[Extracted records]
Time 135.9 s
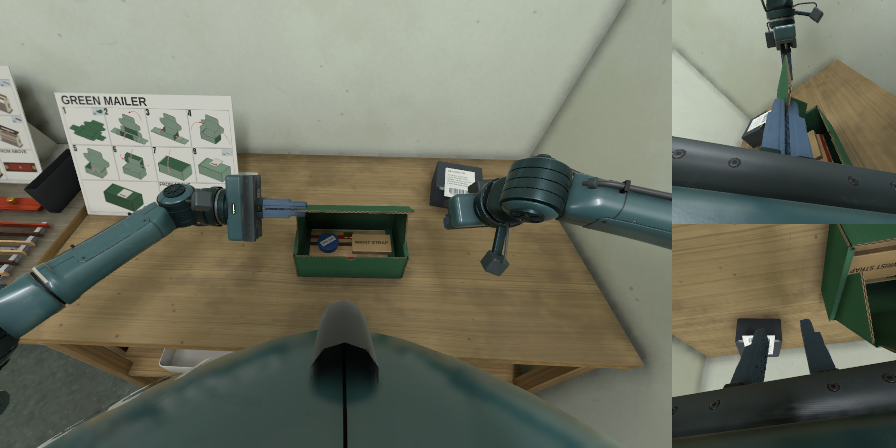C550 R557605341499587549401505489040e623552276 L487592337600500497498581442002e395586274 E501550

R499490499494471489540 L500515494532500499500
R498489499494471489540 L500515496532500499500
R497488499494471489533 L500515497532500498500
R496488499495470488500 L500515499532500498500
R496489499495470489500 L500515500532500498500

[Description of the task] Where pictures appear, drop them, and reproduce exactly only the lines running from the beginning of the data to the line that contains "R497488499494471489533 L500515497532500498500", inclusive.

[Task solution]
Time 135.9 s
C550 R557605341499587549401505489040e623552276 L487592337600500497498581442002e395586274 E501550

R499490499494471489540 L500515494532500499500
R498489499494471489540 L500515496532500499500
R497488499494471489533 L500515497532500498500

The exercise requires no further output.